8 августа. «Дар» поднесен. Вчера в заседании Слиозберг докладывал нам о вчерашней беседе еврейской депутации с министром внутренних дел Щербатовым{574}, который сообщил, что на днях последует высочайшее утверждение решения Совета министров об отмене черты оседлости на время войны или «впредь до распоряжения»; можно будет селиться везде, кроме столиц и казачьих областей... В заседании мы до ночи препирались о том, следует ли сейчас внести в Думу законопроект только о полной отмене черты или о равноправии вообще (в связи с формулой национальных групп о «равенстве национальностей»). Мнения разделились, я присоединился к последнему, но до голосования не дошло. В час ночи я сообщил собранию о костре в Зарембе; решено расследовать дело.
11 августа. Моя душа мечется между двумя бурями: 1904–1905 и 1914–1915. Пересматриваю анналы тех лет, и раскрываются старые раны...
14 августа. Кругом настроение катастрофы. В городе недостаток припасов, граничащий с голодом, бешеная дороговизна, недостаток рабочих рук... Я по целым дням зарываюсь в события 1906–1911 гг., стою между черной реакцией, ныне как будто издыхающей, и красной смертью нынешней войны. Задыхаешься в этом «вредном пространстве».
15 августа.

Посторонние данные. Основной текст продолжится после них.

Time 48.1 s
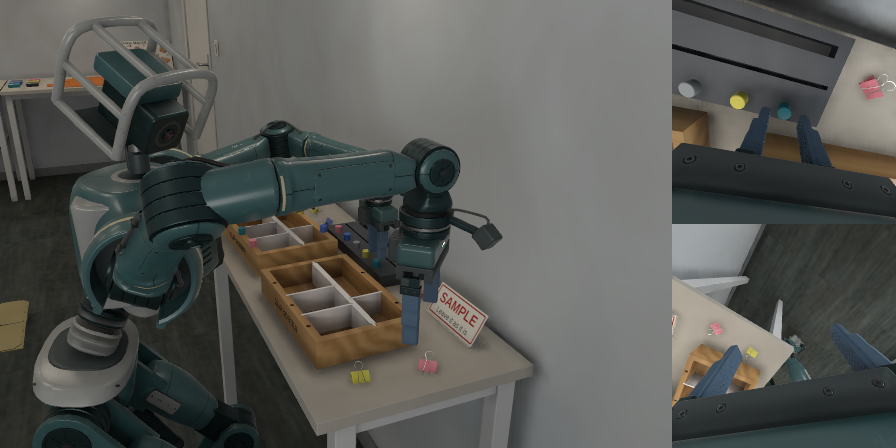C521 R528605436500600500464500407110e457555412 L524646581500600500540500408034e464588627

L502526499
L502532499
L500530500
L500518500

В кулуарах Думы говорили, что черту оседлости отменил Вильгельм{575}, а в наших «сферах» предположенный акт застрял в горле: ни проглотить, ни выплюнуть... Развал полный. Оппозиция все повышает тон, требует «общественного министерства», а отклика нет. А Ганнибал у ворот...{576}
16 августа. Все «начало эмансипации» окончилось жалким министерским циркуляром: ввиду военного времени и впредь до пересмотра законодательства о евреях, допустить их в города вне черты, кроме столиц, царских резиденций и казачьих областей. «Восход» («Еврейская неделя») просит меня написать об этой «милости», да боюсь, что выйдет нецензурно.
18 августа. Написал для «Е. н.» заметку об «уступке» правительства по части черты оседлости, втиснув кое-как нецензурную мысль в легальную оболочку[54].

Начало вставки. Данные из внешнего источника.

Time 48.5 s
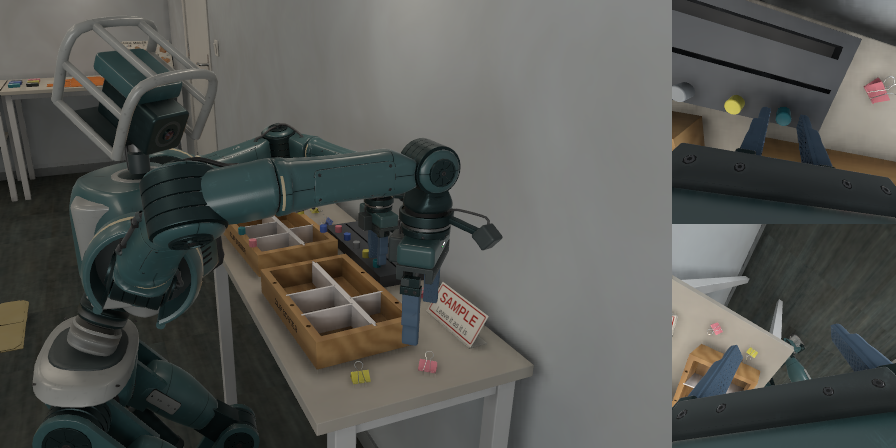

24 августа. Растет внутреннее освободительное движение. Московская городская Дума и вслед за ней другие выносят и посылают царю резолюции о необходимости образования правительства, пользующегося доверием страны... Назревает огромный конфликт. Образуется прогрессивный блок фракций Гос. Думы и Гос. Совета с программою обновления правительства и примирения национальностей, а черные агитируют за разгон «мятежной» Думы. Прогресс в общественном сознании большой: в 1904 г. радовались заявлению Святополка-Мирского о доверии правительства к обществу, а теперь требуют правительства, которое бы пользовалось доверием общества. Но реакционная бюрократия неподвижна: она ведет страну к катастрофе.
10 сентября. 55-я годовщина жизни застала меня среди работы над историей эпохи, пережитой мною в молодые годы. С жаром, почти непрерывно, писал трагедию 1881–1882 гг, пока вчера пришлось невольно прервать: силы надорвались.
Вчера был у меня давно освобожденный заложник из Царства Польского, промучившийся в Полтаве полгода.